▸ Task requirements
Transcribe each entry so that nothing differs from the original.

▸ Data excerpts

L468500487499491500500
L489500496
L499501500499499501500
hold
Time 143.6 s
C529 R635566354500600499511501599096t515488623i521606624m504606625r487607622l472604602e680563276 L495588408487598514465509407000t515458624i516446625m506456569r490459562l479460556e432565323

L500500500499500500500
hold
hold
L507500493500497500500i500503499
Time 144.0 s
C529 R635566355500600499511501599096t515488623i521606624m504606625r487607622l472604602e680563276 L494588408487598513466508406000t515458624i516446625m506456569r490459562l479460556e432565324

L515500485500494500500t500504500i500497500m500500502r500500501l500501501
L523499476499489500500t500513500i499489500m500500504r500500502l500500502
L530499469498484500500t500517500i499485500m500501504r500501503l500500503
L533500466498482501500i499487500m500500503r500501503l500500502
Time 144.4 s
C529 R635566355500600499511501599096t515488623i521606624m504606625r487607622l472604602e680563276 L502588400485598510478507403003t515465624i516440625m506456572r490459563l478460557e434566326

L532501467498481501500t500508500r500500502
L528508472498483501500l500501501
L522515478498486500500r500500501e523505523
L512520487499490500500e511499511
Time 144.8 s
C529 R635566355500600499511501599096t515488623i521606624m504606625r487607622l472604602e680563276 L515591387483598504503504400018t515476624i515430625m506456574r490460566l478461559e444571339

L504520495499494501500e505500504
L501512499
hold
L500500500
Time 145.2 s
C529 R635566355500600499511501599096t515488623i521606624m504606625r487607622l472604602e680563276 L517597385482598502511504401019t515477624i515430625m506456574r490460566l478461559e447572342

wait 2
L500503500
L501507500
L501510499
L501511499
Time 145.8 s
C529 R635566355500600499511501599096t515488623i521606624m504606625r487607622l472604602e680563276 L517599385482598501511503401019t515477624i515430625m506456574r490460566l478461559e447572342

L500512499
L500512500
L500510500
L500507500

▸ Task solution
L468500487499491500500
L489500496
L499501500499499501500
hold
Time 143.6 s
C529 R635566354500600499511501599096t515488623i521606624m504606625r487607622l472604602e680563276 L495588408487598514465509407000t515458624i516446625m506456569r490459562l479460556e432565323

L500500500499500500500
hold
hold
L507500493500497500500i500503499
Time 144.0 s
C529 R635566355500600499511501599096t515488623i521606624m504606625r487607622l472604602e680563276 L494588408487598513466508406000t515458624i516446625m506456569r490459562l479460556e432565324

L515500485500494500500t500504500i500497500m500500502r500500501l500501501
L523499476499489500500t500513500i499489500m500500504r500500502l500500502
L530499469498484500500t500517500i499485500m500501504r500501503l500500503
L533500466498482501500i499487500m500500503r500501503l500500502
Time 144.4 s
C529 R635566355500600499511501599096t515488623i521606624m504606625r487607622l472604602e680563276 L502588400485598510478507403003t515465624i516440625m506456572r490459563l478460557e434566326

L532501467498481501500t500508500r500500502
L528508472498483501500l500501501
L522515478498486500500r500500501e523505523
L512520487499490500500e511499511
Time 144.8 s
C529 R635566355500600499511501599096t515488623i521606624m504606625r487607622l472604602e680563276 L515591387483598504503504400018t515476624i515430625m506456574r490460566l478461559e444571339

L504520495499494501500e505500504
L501512499
hold
L500500500
Time 145.2 s
C529 R635566355500600499511501599096t515488623i521606624m504606625r487607622l472604602e680563276 L517597385482598502511504401019t515477624i515430625m506456574r490460566l478461559e447572342

wait 2
L500503500
L501507500
L501510499
L501511499
Time 145.8 s
C529 R635566355500600499511501599096t515488623i521606624m504606625r487607622l472604602e680563276 L517599385482598501511503401019t515477624i515430625m506456574r490460566l478461559e447572342

L500512499
L500512500
L500510500
L500507500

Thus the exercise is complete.